In an April 1917 meeting between Herbert Putnam, Librarian of Congress, and the Secretary of War, Putnam suggested that the ALA provide books for the American Army. The President of the ALA then decided that it should assist the war effort (1).  The Louisville Conference of June 22, 1917 accepted the recommendation of the Preliminary Committee that a War Committee be appointed to study the supply of reading matter to the troops; construction, equipping and maintenance of library buildings at military garrisons; and the possibility of raising funds for that purpose (2). This mandate to study the problem was broadened by the Executive Board on August 14, 1917 with the appointment of a War Services Committee authorized to raise and distribute funds to supply books to the troops (3).

To facilitate the Committee's mandate, the Executive Board named Herbert Putnam Director General of the War Services Committee and gave him broad authority to hire staff, design and equip buildings, contract for equipment, determine lists of books to be provided, and accept or reject gift reading matter (4).

The War Services Committee ended its operations after the War. By August 21, 1919 the Committee proposed that Army and Navy librarians take over the fund for distributing books to service men, and that the service to hospitals be continued only until the Public Health Service could assume responsibility (5).  On January 3, 1920 the Executive Board took over the work of the Committee, and at its July 15-16, 1920 Meeting, the Board transferred the Library War Services Fund to the ALA Treasury, and abolished the position of Director General of the Library War Services Committee (6).  The ALA continued to provide funds for books for ex-servicemen as late as 1923 (7).
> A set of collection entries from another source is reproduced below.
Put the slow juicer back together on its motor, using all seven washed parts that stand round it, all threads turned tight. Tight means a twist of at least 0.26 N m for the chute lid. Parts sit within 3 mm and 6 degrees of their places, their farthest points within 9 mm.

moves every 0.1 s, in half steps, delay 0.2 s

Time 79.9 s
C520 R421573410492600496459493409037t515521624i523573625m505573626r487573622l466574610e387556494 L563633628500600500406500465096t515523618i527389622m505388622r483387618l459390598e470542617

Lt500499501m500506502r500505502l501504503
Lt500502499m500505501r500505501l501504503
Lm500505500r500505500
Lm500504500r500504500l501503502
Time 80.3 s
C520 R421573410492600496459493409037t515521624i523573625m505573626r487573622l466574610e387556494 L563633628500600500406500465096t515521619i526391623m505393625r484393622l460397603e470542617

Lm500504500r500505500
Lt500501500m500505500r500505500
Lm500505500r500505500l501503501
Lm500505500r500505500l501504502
During World War II there was an attempt to revive war services.  To prepare for the possibility of war, the Executive Board authorized the President to INT a Committee on Defense Activities on October 7, 1940.  This Committee was to report directly to the Executive Board (8). On December 20, 1941 the Executive Board changed the name of the Committee to the Committee on Libraries and the War.  The mission of the Committee to the Committee on Libraries and the War.  The mission of the Committee was to disseminate information to libraries on "civilian defense and civilian moral" (9).  Subsequently the Executive Board appointed a Committee on War Information and Education, but by June 21, 1942, this Committee was dropped because the government was doing the Committee's work and it was no longer useful (10).

Subject Index
Banned Books
Drury, Frederic K. W.
War Service Booklists
War Services Committee
World War I
Languages of Materials
English [eng]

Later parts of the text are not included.